BACKGROUND AND PURPOSE: Accurate follow-up of metastatic brain tumors has important implications for patient prognosis and management. The aim of this study was to develop and evaluate the accuracy of a semiautomated algorithm in detecting growing or shrinking metastatic brain tumors on longitudinal brain MRIs.

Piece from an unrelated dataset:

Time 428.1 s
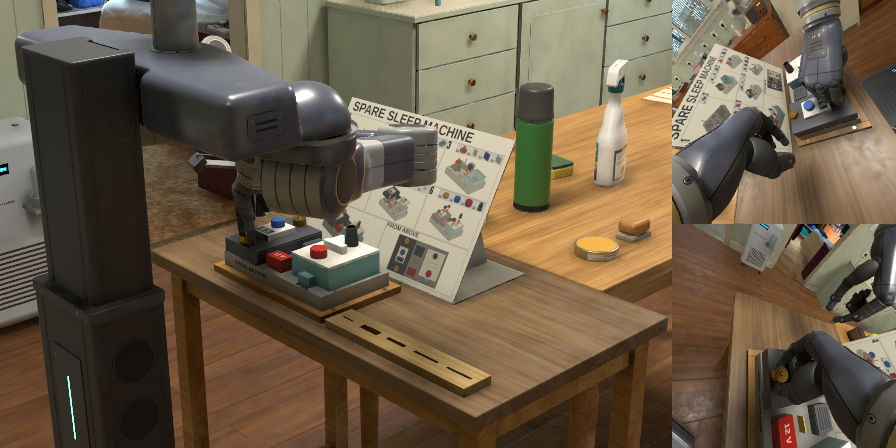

MATERIALS AND METHODS: We used 50 pairs of successive MR imaging datasets, 30 on 1.5T and 20 on 3T, containing contrast-enhanced 3D T1-weighted sequences. These yielded 150 growing or shrinking metastatic brain tumors. To detect them, we completed 2 major steps: 1) spatial normalization and calculation of the Jacobian operator field to quantify changes between scans, and 2) metastatic brain tumor candidate segmentation and detection of volume-changing metastatic brain tumors with the Jacobian operator field. Receiver operating characteristic analysis was used to assess the detection accuracy of the algorithm, and it was verified with jackknife resampling. The reference standard was based on detections by a neuroradiologist.

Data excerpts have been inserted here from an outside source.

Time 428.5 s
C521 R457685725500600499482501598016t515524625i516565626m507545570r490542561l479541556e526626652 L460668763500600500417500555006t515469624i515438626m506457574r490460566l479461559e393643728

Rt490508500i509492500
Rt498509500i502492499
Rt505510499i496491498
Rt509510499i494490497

RESULTS: The areas under the receiver operating characteristic curves were 0.925 for 1.5T and 0.965 for 3T. Furthermore, at its optimal performance, the algorithm achieved a sensitivity of 85.1% and 92.1% and specificity of 86.7% and 91.3% for 1.5T and 3T, respectively. Vessels were responsible for most false-positives. Newly developed or resolved metastatic brain tumors were a major source of false-negatives.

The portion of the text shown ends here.